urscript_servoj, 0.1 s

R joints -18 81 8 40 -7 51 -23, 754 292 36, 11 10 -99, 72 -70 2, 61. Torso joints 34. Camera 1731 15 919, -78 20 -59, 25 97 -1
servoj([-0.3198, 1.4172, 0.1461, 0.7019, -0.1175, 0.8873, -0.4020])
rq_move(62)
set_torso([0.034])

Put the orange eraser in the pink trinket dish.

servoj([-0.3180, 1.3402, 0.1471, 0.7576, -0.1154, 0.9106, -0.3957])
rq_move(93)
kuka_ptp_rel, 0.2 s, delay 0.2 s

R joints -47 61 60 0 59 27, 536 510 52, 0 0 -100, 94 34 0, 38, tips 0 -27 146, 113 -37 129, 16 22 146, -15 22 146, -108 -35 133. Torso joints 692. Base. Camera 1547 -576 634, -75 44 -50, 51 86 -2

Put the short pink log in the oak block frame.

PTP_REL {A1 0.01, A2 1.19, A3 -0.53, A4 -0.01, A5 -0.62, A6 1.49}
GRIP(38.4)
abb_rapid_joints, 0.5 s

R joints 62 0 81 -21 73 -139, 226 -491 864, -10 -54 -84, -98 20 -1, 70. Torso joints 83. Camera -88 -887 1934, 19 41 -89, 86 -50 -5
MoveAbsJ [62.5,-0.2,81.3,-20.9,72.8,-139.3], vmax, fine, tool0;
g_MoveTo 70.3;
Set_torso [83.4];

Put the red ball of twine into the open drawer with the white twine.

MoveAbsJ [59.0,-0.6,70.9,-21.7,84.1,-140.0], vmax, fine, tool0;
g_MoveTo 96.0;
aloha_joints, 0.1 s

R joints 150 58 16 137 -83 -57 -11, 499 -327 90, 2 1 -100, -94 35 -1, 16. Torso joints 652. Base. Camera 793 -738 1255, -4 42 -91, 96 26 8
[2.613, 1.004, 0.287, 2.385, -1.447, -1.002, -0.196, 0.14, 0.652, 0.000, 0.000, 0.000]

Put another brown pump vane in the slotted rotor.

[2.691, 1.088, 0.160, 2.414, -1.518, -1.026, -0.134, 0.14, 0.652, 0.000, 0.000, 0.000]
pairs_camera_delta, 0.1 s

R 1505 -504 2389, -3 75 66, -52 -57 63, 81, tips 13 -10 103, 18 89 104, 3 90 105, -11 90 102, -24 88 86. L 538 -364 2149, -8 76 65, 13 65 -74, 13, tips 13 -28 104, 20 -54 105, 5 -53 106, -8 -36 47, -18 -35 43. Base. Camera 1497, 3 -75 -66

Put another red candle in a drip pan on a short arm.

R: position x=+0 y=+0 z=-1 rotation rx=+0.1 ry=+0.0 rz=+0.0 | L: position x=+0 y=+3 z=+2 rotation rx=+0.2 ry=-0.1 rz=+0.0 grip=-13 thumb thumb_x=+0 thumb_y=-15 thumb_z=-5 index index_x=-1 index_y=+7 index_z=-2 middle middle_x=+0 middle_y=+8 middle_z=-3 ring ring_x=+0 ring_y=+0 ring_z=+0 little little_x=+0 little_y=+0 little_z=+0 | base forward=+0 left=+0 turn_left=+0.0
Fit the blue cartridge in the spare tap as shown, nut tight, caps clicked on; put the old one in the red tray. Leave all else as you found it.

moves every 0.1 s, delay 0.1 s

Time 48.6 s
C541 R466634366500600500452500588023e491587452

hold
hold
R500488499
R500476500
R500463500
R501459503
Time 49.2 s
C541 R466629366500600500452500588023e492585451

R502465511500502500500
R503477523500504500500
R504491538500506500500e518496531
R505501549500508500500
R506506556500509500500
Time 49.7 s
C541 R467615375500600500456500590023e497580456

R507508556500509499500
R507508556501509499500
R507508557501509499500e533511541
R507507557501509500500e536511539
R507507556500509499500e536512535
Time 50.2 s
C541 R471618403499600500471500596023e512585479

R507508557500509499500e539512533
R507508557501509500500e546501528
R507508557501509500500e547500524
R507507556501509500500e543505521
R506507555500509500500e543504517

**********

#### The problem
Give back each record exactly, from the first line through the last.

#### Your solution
urscript_servoj, 0.1 s

R joints -18 81 8 40 -7 51 -23, 754 292 36, 11 10 -99, 72 -70 2, 61. Torso joints 34. Camera 1731 15 919, -78 20 -59, 25 97 -1
servoj([-0.3198, 1.4172, 0.1461, 0.7019, -0.1175, 0.8873, -0.4020])
rq_move(62)
set_torso([0.034])

Put the orange eraser in the pink trinket dish.

servoj([-0.3180, 1.3402, 0.1471, 0.7576, -0.1154, 0.9106, -0.3957])
rq_move(93)
kuka_ptp_rel, 0.2 s, delay 0.2 s

R joints -47 61 60 0 59 27, 536 510 52, 0 0 -100, 94 34 0, 38, tips 0 -27 146, 113 -37 129, 16 22 146, -15 22 146, -108 -35 133. Torso joints 692. Base. Camera 1547 -576 634, -75 44 -50, 51 86 -2

Put the short pink log in the oak block frame.

PTP_REL {A1 0.01, A2 1.19, A3 -0.53, A4 -0.01, A5 -0.62, A6 1.49}
GRIP(38.4)
abb_rapid_joints, 0.5 s

R joints 62 0 81 -21 73 -139, 226 -491 864, -10 -54 -84, -98 20 -1, 70. Torso joints 83. Camera -88 -887 1934, 19 41 -89, 86 -50 -5
MoveAbsJ [62.5,-0.2,81.3,-20.9,72.8,-139.3], vmax, fine, tool0;
g_MoveTo 70.3;
Set_torso [83.4];

Put the red ball of twine into the open drawer with the white twine.

MoveAbsJ [59.0,-0.6,70.9,-21.7,84.1,-140.0], vmax, fine, tool0;
g_MoveTo 96.0;
aloha_joints, 0.1 s

R joints 150 58 16 137 -83 -57 -11, 499 -327 90, 2 1 -100, -94 35 -1, 16. Torso joints 652. Base. Camera 793 -738 1255, -4 42 -91, 96 26 8
[2.613, 1.004, 0.287, 2.385, -1.447, -1.002, -0.196, 0.14, 0.652, 0.000, 0.000, 0.000]

Put another brown pump vane in the slotted rotor.

[2.691, 1.088, 0.160, 2.414, -1.518, -1.026, -0.134, 0.14, 0.652, 0.000, 0.000, 0.000]
pairs_camera_delta, 0.1 s

R 1505 -504 2389, -3 75 66, -52 -57 63, 81, tips 13 -10 103, 18 89 104, 3 90 105, -11 90 102, -24 88 86. L 538 -364 2149, -8 76 65, 13 65 -74, 13, tips 13 -28 104, 20 -54 105, 5 -53 106, -8 -36 47, -18 -35 43. Base. Camera 1497, 3 -75 -66

Put another red candle in a drip pan on a short arm.

R: position x=+0 y=+0 z=-1 rotation rx=+0.1 ry=+0.0 rz=+0.0 | L: position x=+0 y=+3 z=+2 rotation rx=+0.2 ry=-0.1 rz=+0.0 grip=-13 thumb thumb_x=+0 thumb_y=-15 thumb_z=-5 index index_x=-1 index_y=+7 index_z=-2 middle middle_x=+0 middle_y=+8 middle_z=-3 ring ring_x=+0 ring_y=+0 ring_z=+0 little little_x=+0 little_y=+0 little_z=+0 | base forward=+0 left=+0 turn_left=+0.0
Fit the blue cartridge in the spare tap as shown, nut tight, caps clicked on; put the old one in the red tray. Leave all else as you found it.

moves every 0.1 s, delay 0.1 s

Time 48.6 s
C541 R466634366500600500452500588023e491587452

hold
hold
R500488499
R500476500
R500463500
R501459503
Time 49.2 s
C541 R466629366500600500452500588023e492585451

R502465511500502500500
R503477523500504500500
R504491538500506500500e518496531
R505501549500508500500
R506506556500509500500
Time 49.7 s
C541 R467615375500600500456500590023e497580456

R507508556500509499500
R507508556501509499500
R507508557501509499500e533511541
R507507557501509500500e536511539
R507507556500509499500e536512535
Time 50.2 s
C541 R471618403499600500471500596023e512585479

R507508557500509499500e539512533
R507508557501509500500e546501528
R507508557501509500500e547500524
R507507556501509500500e543505521
R506507555500509500500e543504517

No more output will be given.